Charter Hall Retail REIT will focus on increasing its portfolio with larger-scale, food-anchored neighbourhood shopping centres after posting a 4 per cent rise in sales growth for the September quarter.
This was boosted by the improved performance of its two major tenants, Woolworths and Coles, with additional revenue coming from its Aldi stores. The trust said there was a focus on increasing the number of Aldi supermarkets in the portfolio.
Overall, for stores paying turnover rent, growth was 4 per cent of anchor tenant moving annual turnover (MAT) and 2.7 per cent for all stores. Occupancy remained stable at 98 per cent with specialty sales growth consistent with the previous period
As part of its asset renewal program, the trust has appointed Colliers International and Stonebridge Property Group to market the Gordon Centre, in Sydney, including the Gordon Village and adjoining assets, for sale.
Charter Hall Retail fund manager Scott Dundas said the decision to appoint agents follows “unsolicited inquiries to purchase the centre that indicated a realisable value significantly in excess of current book value reflecting the redevelopment potential of the site”. It has a book value ($119.2 million at 6.00 cap rate) and was bought by the trust in December 2010 for $67 million.
“The potential future sale of this asset is in addition to assets already identified for sale as part of the 2017 financial-year results. Existing 2018 guidance does not include the financial impact of the sale of this centre,” Mr Dundas said.
“In the event that the asset is sold, proceeds of the sale will be directed towards repaying debt and ongoing capital management activities, including the further buyback of Charter Hall Retail REIT securities.”
The trust is also contracted to divest its Moranbah centre in Queensland for $25 million with a December settlement. It also sold a standalone Woolworths in Kerang, Victoria, for $15.7 million, compared with the book value of $14.55 million on a 6 per cent yield.

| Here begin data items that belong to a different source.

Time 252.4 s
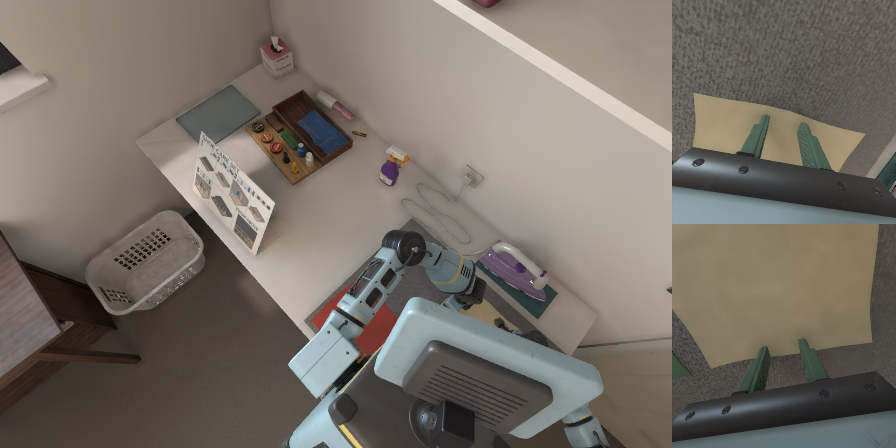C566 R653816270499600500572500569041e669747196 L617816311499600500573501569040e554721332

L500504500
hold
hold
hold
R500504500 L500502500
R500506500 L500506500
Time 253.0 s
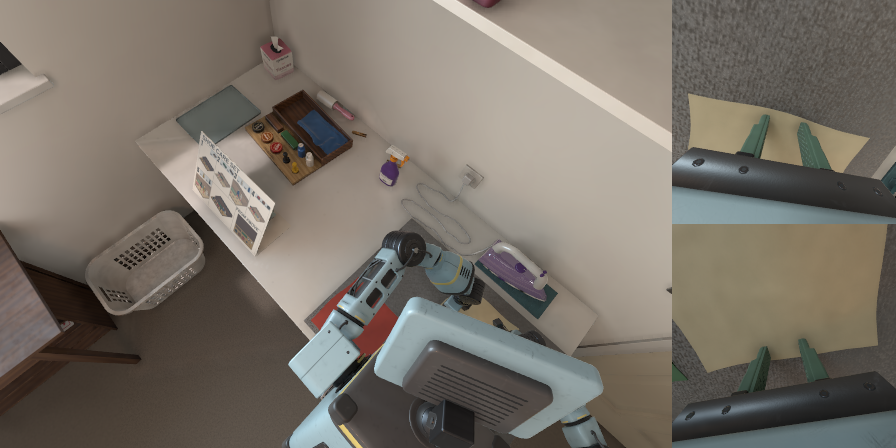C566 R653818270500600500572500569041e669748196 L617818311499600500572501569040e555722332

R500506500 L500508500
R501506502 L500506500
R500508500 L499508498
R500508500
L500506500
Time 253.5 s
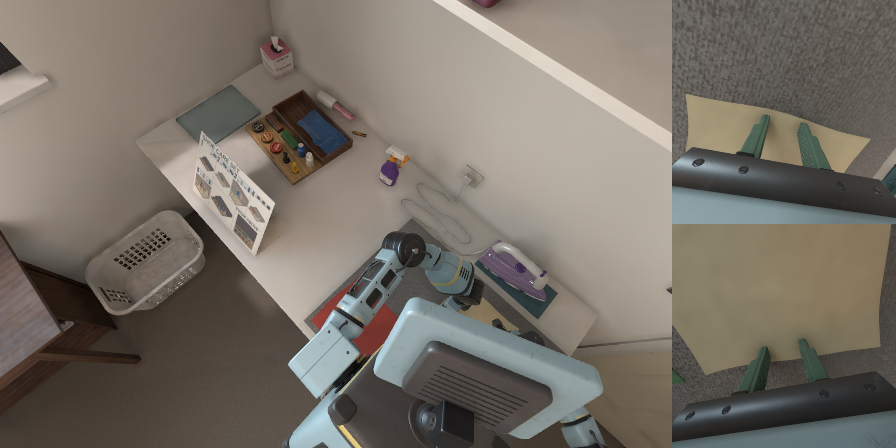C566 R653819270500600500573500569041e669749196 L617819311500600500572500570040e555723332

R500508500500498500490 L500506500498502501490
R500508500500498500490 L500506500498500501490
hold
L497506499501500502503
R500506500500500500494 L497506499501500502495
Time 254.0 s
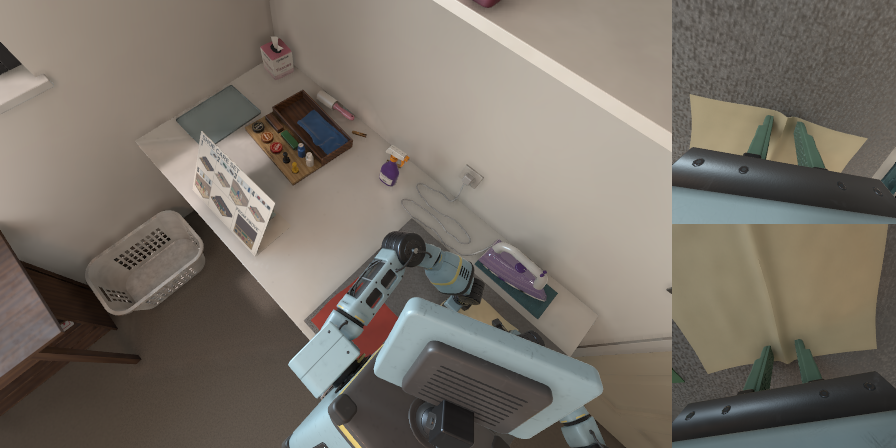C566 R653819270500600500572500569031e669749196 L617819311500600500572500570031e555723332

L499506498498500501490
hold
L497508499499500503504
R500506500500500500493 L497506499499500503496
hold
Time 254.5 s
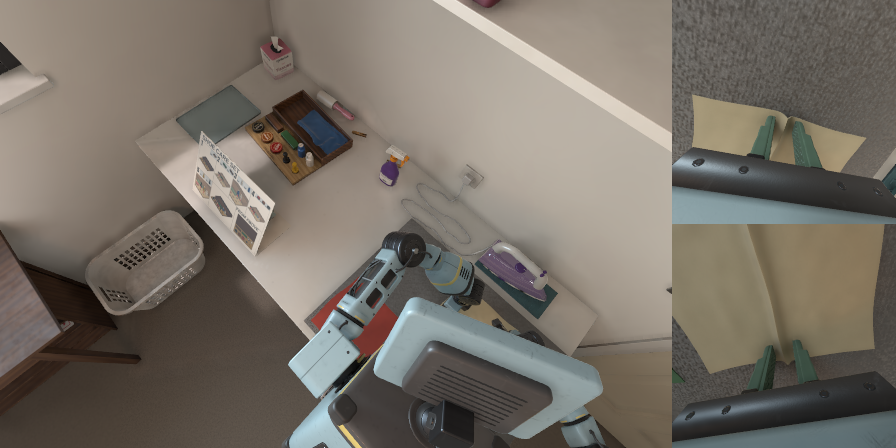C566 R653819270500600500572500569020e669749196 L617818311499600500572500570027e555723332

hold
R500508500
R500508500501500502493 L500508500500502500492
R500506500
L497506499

These divestments were factored into the 2018 earnings guidance.
Mr Dundas, who stepped down from his role on Tuesday, said the trust would continue to transition the portfolio from non-core assets into larger centres where it could add value through active management.
“We are also reducing the trust’s exposure to free-standing and smaller neighbourhood assets with lower growth profiles.”
Mr Dundas has been replaced by Greg Chubb, the group executive retail at Charter Hall.
Brokers said Charter Hall Retail remains a relatively defensive proposition with most income underpinned by strong covenants to largely non-discretionary retailers Woolworths and Coles.
The REIT has also continued its capital management strategy to “optimise shareholder returns”, buying back $5 million of units at $3.94 per unit during the quarter.
But the brokers at CLSA said there were “limited catalysts for Charter Hall Retail REIT to rerate as its high gearing of 36.2 per cent at June 3 30, 2017, limits its ability to meaningfully increase its buyback”.
“However, a sale of Gordon Centre may be a potential trigger but would take time to execute,” the CLSA brokers said.